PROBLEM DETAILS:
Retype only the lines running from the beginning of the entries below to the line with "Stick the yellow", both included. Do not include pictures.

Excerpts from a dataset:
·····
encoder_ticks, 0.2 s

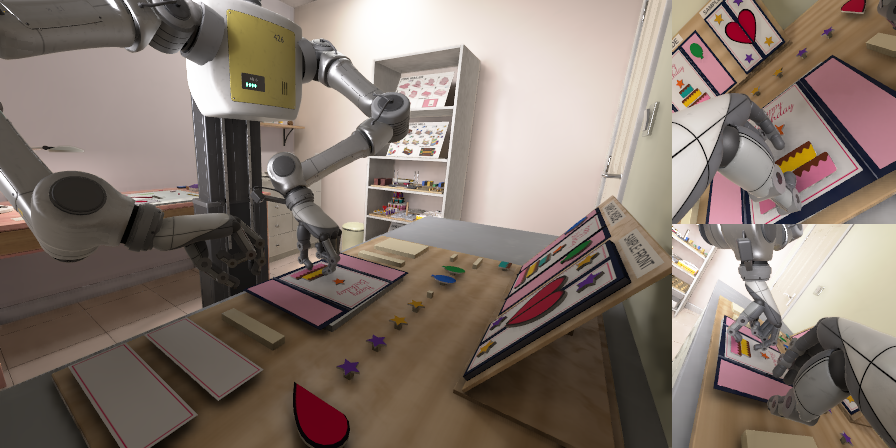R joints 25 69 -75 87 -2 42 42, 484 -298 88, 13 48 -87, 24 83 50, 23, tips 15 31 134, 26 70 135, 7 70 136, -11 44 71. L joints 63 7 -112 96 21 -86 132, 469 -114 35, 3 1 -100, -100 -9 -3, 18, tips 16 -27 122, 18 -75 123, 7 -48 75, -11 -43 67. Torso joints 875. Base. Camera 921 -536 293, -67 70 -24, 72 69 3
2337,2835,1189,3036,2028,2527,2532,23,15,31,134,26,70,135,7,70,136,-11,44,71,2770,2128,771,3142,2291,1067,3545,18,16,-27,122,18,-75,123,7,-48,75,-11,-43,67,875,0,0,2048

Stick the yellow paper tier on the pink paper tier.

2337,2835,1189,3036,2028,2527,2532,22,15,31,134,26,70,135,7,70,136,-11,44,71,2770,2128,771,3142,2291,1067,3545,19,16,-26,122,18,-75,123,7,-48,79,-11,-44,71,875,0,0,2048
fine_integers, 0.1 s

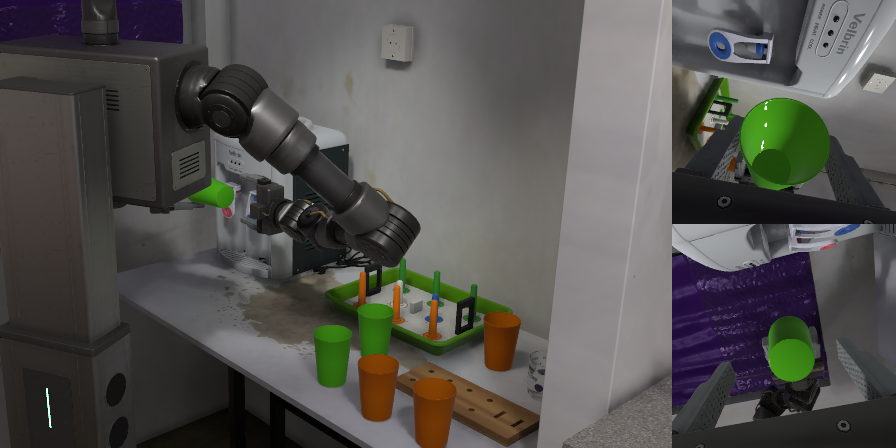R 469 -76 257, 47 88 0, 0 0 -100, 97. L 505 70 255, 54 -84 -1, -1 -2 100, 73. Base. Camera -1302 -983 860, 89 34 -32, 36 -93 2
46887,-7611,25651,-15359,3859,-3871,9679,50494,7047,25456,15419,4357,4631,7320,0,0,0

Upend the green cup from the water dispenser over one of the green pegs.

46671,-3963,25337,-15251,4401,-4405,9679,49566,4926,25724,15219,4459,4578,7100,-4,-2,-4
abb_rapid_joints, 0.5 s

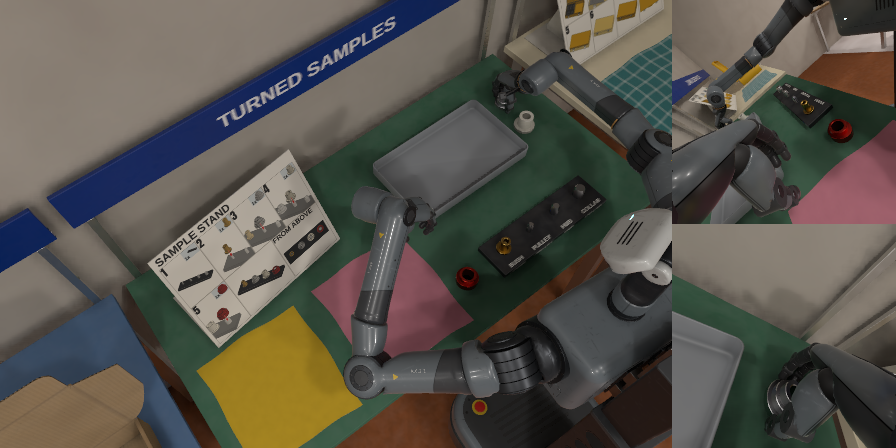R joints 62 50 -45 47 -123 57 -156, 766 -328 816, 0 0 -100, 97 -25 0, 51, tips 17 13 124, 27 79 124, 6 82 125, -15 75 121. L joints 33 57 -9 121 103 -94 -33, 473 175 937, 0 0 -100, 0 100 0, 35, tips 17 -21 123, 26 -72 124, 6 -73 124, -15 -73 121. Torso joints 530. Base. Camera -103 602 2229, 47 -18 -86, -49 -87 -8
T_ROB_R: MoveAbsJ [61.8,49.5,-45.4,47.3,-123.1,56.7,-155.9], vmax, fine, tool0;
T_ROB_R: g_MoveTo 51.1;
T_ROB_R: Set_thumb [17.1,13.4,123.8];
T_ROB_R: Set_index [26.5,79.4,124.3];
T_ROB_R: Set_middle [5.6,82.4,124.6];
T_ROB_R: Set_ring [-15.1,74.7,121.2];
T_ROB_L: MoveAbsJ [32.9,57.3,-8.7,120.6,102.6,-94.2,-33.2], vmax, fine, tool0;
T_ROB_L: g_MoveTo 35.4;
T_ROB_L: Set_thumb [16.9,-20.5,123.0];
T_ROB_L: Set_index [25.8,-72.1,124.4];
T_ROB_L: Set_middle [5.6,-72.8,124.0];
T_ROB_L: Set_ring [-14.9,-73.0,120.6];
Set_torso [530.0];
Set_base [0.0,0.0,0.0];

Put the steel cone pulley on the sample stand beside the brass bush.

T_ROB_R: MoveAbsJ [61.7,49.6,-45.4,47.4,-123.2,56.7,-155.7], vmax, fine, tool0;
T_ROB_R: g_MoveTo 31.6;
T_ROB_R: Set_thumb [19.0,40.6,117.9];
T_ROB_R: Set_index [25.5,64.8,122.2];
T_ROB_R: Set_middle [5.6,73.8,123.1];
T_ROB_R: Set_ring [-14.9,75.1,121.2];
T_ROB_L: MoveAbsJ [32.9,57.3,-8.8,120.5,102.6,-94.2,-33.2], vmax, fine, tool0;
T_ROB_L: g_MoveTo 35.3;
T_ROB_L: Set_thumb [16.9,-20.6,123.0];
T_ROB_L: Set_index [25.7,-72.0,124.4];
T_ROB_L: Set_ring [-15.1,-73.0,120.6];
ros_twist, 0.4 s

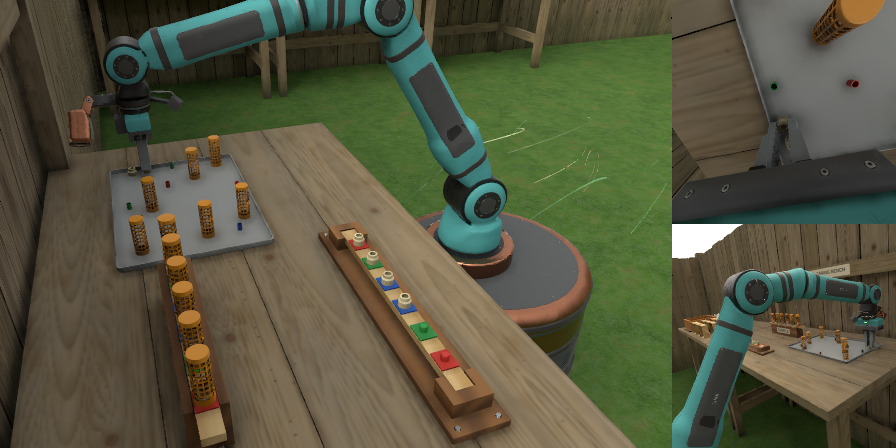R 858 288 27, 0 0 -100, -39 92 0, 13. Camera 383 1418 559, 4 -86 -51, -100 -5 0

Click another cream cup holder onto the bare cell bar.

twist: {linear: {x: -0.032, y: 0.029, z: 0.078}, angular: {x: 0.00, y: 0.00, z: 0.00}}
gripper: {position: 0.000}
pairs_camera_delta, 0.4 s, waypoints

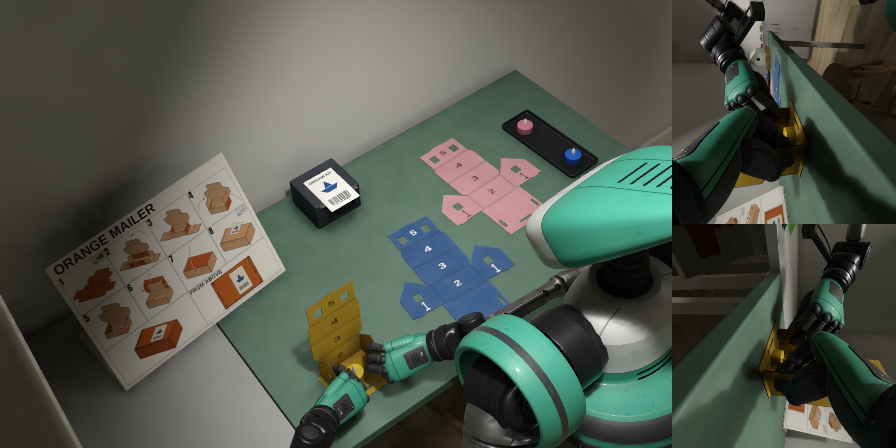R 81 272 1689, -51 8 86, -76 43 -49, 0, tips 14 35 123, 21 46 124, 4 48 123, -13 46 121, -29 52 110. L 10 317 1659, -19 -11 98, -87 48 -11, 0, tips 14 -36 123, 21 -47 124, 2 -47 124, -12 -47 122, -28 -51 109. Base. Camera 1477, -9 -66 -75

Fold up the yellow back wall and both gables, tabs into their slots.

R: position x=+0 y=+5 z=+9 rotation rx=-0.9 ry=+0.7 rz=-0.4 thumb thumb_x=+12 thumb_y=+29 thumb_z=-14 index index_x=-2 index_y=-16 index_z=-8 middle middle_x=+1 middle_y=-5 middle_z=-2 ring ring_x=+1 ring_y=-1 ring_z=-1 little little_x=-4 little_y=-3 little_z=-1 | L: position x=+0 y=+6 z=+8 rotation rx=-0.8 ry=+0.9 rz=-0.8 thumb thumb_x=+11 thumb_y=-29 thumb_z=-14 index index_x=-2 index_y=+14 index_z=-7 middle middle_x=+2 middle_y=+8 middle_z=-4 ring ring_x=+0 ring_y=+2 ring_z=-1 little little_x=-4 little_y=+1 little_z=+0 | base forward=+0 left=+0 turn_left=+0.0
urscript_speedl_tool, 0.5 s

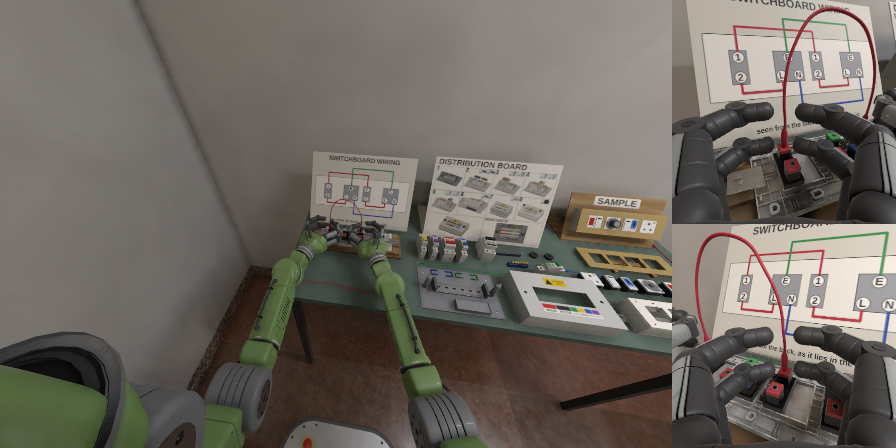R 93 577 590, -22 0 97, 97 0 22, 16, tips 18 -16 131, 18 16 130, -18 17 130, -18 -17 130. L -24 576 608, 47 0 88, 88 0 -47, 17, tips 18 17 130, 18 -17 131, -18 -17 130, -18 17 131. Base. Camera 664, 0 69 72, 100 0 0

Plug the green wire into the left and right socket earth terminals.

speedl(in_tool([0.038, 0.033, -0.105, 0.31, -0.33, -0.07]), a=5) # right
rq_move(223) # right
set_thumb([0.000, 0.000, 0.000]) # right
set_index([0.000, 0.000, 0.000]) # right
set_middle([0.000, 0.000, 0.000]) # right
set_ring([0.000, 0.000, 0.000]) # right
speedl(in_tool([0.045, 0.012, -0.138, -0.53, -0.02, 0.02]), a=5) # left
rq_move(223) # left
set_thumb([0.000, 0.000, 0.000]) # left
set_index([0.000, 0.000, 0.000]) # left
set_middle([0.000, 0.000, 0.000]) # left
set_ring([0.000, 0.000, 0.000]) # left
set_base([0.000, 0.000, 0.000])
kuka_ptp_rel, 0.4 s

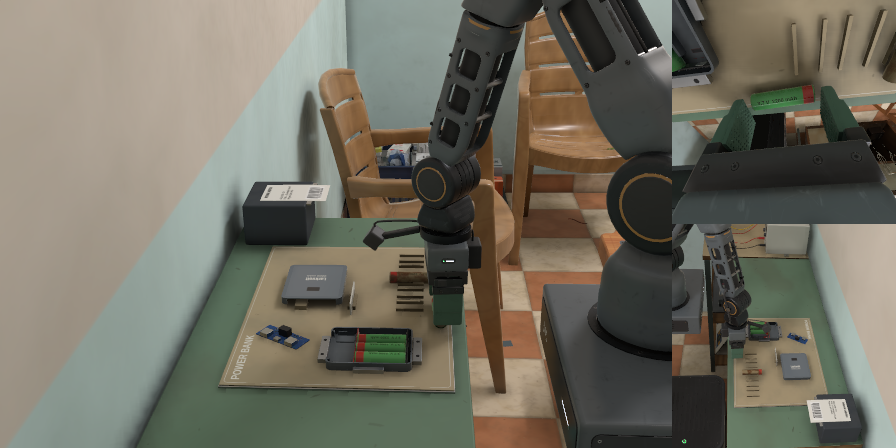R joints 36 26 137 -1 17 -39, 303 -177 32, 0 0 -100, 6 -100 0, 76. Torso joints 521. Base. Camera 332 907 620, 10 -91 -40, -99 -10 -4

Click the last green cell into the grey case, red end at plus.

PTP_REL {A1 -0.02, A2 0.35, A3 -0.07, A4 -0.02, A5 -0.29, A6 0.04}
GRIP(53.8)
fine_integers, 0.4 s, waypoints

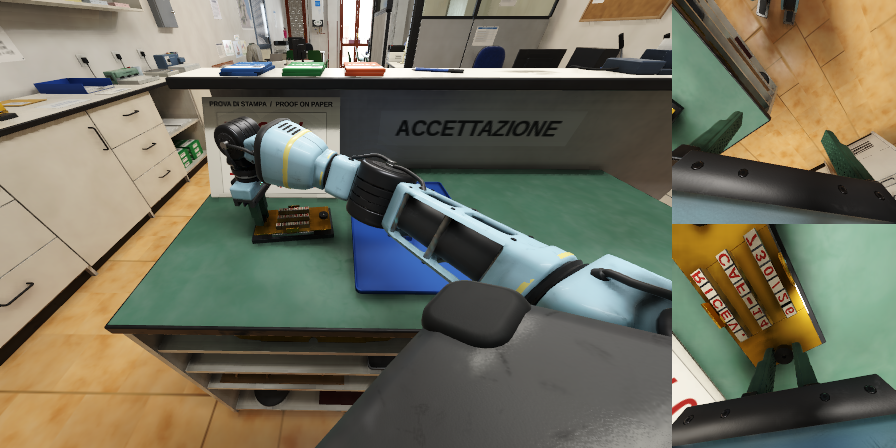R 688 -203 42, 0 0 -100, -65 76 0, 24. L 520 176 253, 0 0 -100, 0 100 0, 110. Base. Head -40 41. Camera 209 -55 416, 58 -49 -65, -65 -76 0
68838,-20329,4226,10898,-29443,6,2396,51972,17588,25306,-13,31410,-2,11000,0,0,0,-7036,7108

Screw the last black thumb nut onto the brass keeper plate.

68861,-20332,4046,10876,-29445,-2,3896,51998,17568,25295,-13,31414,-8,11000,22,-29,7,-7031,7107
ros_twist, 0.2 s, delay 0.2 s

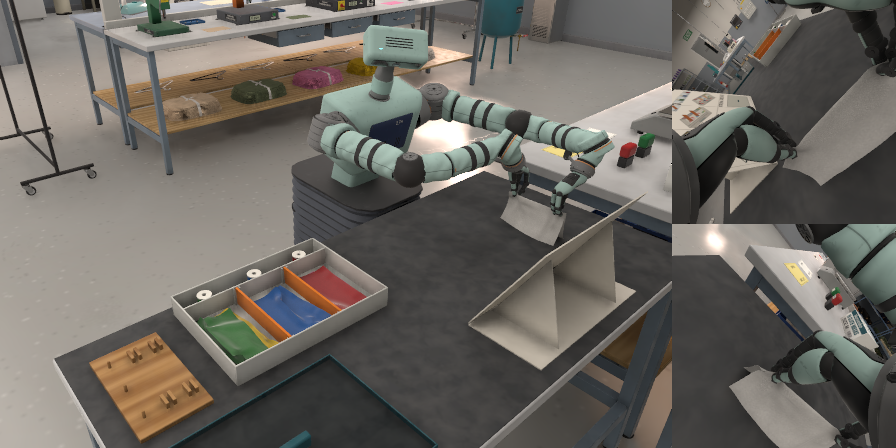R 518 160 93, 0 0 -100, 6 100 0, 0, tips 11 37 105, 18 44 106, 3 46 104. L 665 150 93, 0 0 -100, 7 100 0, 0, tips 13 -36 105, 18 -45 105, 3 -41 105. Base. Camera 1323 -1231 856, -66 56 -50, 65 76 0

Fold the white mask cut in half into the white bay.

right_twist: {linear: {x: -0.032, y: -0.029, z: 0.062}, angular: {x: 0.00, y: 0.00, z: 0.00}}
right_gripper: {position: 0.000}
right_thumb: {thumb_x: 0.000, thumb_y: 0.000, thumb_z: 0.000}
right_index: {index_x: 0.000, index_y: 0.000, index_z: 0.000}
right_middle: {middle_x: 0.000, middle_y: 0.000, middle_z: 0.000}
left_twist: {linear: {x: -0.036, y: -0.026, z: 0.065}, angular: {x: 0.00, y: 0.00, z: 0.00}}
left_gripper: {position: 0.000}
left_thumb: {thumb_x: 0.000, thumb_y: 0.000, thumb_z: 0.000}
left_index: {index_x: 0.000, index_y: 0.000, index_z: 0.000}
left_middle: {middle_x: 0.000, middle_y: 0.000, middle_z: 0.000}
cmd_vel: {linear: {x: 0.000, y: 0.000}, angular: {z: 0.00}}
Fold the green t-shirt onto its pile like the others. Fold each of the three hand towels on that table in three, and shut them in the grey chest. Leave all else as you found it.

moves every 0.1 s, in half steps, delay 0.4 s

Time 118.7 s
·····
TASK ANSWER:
encoder_ticks, 0.2 s

R joints 25 69 -75 87 -2 42 42, 484 -298 88, 13 48 -87, 24 83 50, 23, tips 15 31 134, 26 70 135, 7 70 136, -11 44 71. L joints 63 7 -112 96 21 -86 132, 469 -114 35, 3 1 -100, -100 -9 -3, 18, tips 16 -27 122, 18 -75 123, 7 -48 75, -11 -43 67. Torso joints 875. Base. Camera 921 -536 293, -67 70 -24, 72 69 3
2337,2835,1189,3036,2028,2527,2532,23,15,31,134,26,70,135,7,70,136,-11,44,71,2770,2128,771,3142,2291,1067,3545,18,16,-27,122,18,-75,123,7,-48,75,-11,-43,67,875,0,0,2048

Stick the yellow paper tier on the pink paper tier.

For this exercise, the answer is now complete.